Ecological Informatics | 2014
Jurandy Almeida; Jefersson Alex dos Santos; Bruna Alberton; Ricardo da Silva Torres; Leonor Patricia C. Morellato
Abstract Plant phenology is one of the most reliable indicators of species responses to global climate change, motivating the development of new technologies for phenological monitoring. Digital cameras or near remote systems have been efficiently applied as multi-channel imaging sensors, where leaf color information is extracted from the RGB (Red, Green, and Blue) color channels, and the changes in green levels are used to infer leafing patterns of plant species. In this scenario, texture information is a great ally for image analysis that has been little used in phenology studies. We monitored leaf-changing patterns of Cerrado savanna vegetation by taking daily digital images. We extract RGB channels from the digital images and correlate them with phenological changes. Additionally, we benefit from the inclusion of textural metrics for quantifying spatial heterogeneity.

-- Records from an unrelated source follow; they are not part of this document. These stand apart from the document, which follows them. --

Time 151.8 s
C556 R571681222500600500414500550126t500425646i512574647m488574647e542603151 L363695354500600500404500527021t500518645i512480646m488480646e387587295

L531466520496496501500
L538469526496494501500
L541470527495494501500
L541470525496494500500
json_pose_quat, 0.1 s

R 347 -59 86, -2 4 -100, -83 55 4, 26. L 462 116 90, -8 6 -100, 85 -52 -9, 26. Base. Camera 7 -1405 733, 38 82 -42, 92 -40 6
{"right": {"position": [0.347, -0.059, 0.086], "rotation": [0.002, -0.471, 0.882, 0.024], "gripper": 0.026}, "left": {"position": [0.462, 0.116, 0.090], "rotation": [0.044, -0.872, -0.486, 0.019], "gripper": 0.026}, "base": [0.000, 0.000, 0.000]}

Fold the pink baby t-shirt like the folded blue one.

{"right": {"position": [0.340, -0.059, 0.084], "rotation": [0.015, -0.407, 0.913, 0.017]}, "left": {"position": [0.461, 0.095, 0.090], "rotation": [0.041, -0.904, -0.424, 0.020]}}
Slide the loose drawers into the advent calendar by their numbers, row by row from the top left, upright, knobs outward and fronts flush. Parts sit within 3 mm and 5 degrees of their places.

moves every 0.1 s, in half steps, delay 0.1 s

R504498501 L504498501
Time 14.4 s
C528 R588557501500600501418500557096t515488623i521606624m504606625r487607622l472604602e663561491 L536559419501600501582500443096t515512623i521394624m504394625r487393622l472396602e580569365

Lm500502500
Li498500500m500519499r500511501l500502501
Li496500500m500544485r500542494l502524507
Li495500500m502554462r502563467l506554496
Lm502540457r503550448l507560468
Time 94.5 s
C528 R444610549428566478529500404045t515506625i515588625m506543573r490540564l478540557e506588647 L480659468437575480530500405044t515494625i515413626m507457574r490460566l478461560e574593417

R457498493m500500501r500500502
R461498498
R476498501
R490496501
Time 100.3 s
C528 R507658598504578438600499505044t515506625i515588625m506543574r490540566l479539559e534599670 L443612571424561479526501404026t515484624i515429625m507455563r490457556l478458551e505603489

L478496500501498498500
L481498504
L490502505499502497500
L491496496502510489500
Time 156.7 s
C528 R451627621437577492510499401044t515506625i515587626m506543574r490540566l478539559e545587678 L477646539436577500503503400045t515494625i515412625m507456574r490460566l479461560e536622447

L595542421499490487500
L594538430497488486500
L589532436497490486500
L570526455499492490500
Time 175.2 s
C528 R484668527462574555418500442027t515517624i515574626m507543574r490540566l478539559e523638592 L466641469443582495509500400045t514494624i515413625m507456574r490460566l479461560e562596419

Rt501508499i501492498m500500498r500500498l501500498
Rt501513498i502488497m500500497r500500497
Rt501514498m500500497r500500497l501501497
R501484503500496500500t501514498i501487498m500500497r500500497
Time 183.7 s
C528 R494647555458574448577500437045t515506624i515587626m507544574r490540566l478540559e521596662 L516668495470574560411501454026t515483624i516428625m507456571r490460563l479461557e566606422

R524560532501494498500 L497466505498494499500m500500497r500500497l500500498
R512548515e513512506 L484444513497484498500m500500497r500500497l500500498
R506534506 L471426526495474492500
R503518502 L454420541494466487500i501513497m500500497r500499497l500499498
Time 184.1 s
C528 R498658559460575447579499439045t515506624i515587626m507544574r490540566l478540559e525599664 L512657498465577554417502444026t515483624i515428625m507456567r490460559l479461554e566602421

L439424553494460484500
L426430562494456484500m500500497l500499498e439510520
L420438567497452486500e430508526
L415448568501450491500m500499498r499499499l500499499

Our first goals are: (1) to test if color change information is able to characterize the phenological pattern of a group of species; (2) to test if the temporal variation in image texture is useful to distinguish plant species; and (3) to test if individuals from the same species may be automatically identified using digital images. In this paper, we present a machine learning approach based on multiscale classifiers to detect phenological patterns in the digital images. Our results indicate that: (1) extreme hours (morning and afternoon) are the best for identifying plant species; (2) different plant species present a different behavior with respect to the color change information; and (3) texture variation along temporal images is promising information for capturing phenological patterns. Based on those results, we suggest that individuals from the same species and functional group might be identified using digital images, and introduce a new tool to help phenology experts in the identification of new individuals from the same species in the image and their location on the ground.